Werder Bremen ist wieder auf dem Weg nach unten. Die enttäuschenden Hanseaten verloren am Samstag gegen Eintracht Frankfurt daheim mit 0:3 (0:2) und kassierten damit nach den zwei Auftaktsiegen in der Fußball-Bundesliga die dritte Niederlage in Serie. Die Frankfurter feierten hingegen fünf Tage vor dem Europa-League-Spiel gegen Girondins Bordeaux eine gelungene Generalprobe.

Für die Eintracht trafen vor 40 060 Zuschauern im Weser-Stadion Vaclav Kadlec (14., 34.) mit einem Doppelpack und Bremens Sebastian Prödl (77.) per Eigentor. Werder spielte nach einem üblen Foul von Franco di Santo (26.) gegen Bastian Oczipka die meiste Zeit in Unterzahl und vergab zudem eine Elfmeter-Chance durch Aaron Hunt (58.).

Die Bremer zeigten einen erschreckenden Auftritt gegen die zuvor erst einmal siegreichen Gäste. Sie wurden im eigenen Stadion von den schnelleren und spielerisch überlegenen Frankfurtern geradezu vorgeführt. Schon vor der Roten Karte für den argentinischen Angreifer di Santo war Werder unterlegen. Dann leistete sich der Stürmer auch noch einen Kung-Fu-Tritt gegen Oczipka.

Die Bilder vom Spiel

Werder verliert gegen Frankfurt 0:3

Reichlich zu tun hatte Sebastian Mielitz, der nach den Spekulationen um eine angebliche Rückkehr seines Vorgängers Tim Wiese besonders im Blickpunkt stand. Der Keeper zeigte - zwei Tage nachdem Werder-Manager Thomas Eichin die Diskussion mit einem Machtwort beendet hatte - eine ordentliche Partie und war bei den Treffern der Eintracht schuldlos.

Die Fans, die vor einer Woche beim Abschiedsspiel von Torsten Frings noch Wiese mit Sprechchören gefeiert hatten, begrüßten Mielitz mit Applaus. Sie sahen aber auch die Nervosität des Keepers, etwa bei der unfreiwilligen Vorlage für Tranquillo Barnetta in der Anfangsphase.

Die starken Frankfurter beschäftigten Mielitz am Samstag ordentlich. Obwohl unter andere Kapitän Pirmin Schwegler und Torjäger Alexander Meier ausfielen, spielten die Gäste von Beginn an offensiv und forsch nach vorne. Nur einige Nachlässigkeiten in der Abwehr schmälerten den guten Eindruck.

Die Bremer machten es der Eintracht indes einfach und wirkten in der Abwehr wieder einmal wackelig.
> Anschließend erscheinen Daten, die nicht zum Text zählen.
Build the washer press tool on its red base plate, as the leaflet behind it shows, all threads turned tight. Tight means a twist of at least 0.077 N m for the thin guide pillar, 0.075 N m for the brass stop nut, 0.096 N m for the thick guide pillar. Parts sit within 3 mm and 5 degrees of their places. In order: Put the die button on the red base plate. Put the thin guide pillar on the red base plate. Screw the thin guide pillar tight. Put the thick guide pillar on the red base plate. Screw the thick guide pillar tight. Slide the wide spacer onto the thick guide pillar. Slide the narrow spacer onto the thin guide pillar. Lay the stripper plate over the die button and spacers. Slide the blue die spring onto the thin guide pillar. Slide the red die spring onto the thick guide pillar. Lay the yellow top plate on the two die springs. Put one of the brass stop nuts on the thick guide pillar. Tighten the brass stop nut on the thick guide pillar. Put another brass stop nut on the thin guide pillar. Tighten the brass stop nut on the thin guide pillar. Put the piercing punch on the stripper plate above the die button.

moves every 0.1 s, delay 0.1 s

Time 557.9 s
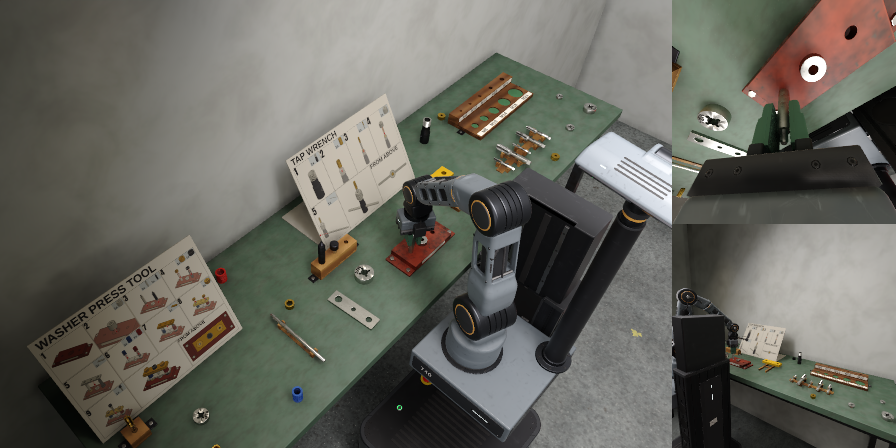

Nicht nur der starke Kadlec in der Sturmspitze nutzte die mangelnde Gegenwehr: Der 21 Jahre alte Tscheche schoss im dritten Bundesligaspiel seine Tore zwei und drei.

Ein Pfostentreffer von Cedric Makiadi kurz vor di Santos Platzverweis war die beste Chance der Bremer. Werders Unzulänglichkeiten demonstrierten allerdings am besten Eljero Elia, der eine Minute vor der Halbzeit kurz vor der Linie des Eintracht-Tores im Stile eines Manndeckers klärte, sowie Hunt: Der Routinier scheiterte mit seinem lässig geschossenen Strafstoß an Eintracht-Keeper Kevin Trapp.